Yin Hang, Zhang Xiao-dong, Hu Xiao-peng, Li Xiao-bei, Wang Wei, Wang Yong, Liu Hang, Ren Liang
Department of Urology, Beijing Chaoyang Hospital Affiliated to Capital Medical University, Beijing 100020, China.
Zhonghua Yi Xue Za Zhi. 2008 Jul 29;88(29):2056-8.
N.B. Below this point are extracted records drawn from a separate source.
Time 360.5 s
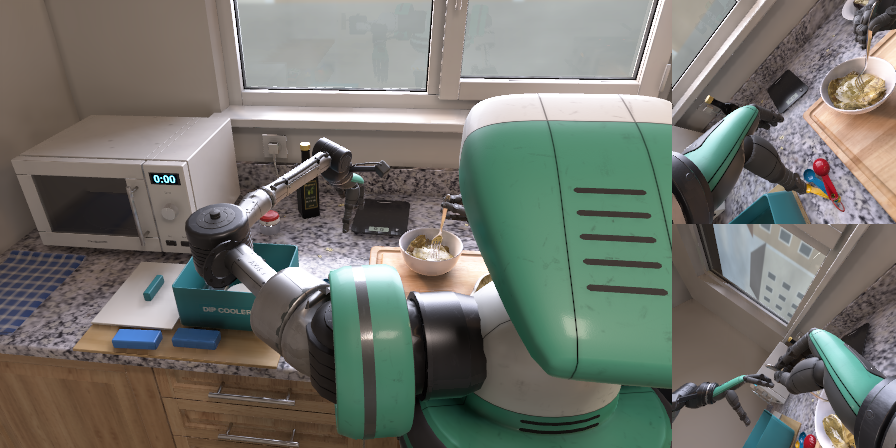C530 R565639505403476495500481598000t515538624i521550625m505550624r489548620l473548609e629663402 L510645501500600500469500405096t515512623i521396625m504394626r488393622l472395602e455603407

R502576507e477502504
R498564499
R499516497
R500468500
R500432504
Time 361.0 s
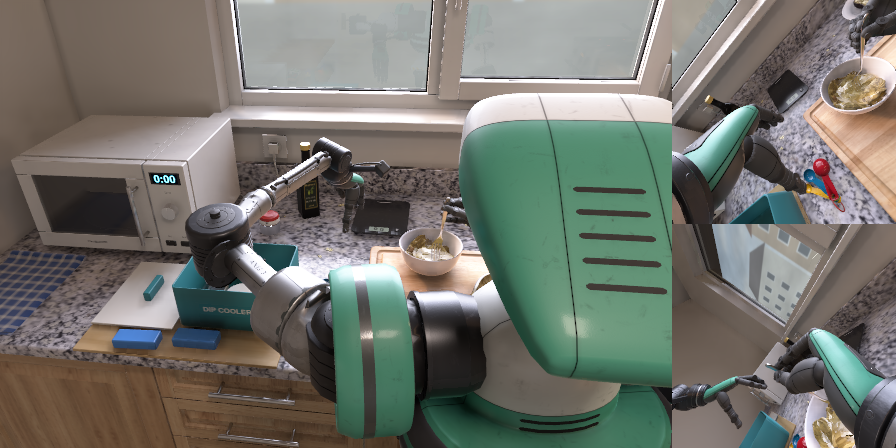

To investigate the diagnosis and management of transplant renal artery stenosis (TRAS) caused by early stage acute allograft rejection.
A retrospective study was conducted in 3 cases with diagnoses of TRAS and early stage acute allograft rejection confirmed by color Doppler ultrasonography, renal artery angiography, and renal graft biopsy.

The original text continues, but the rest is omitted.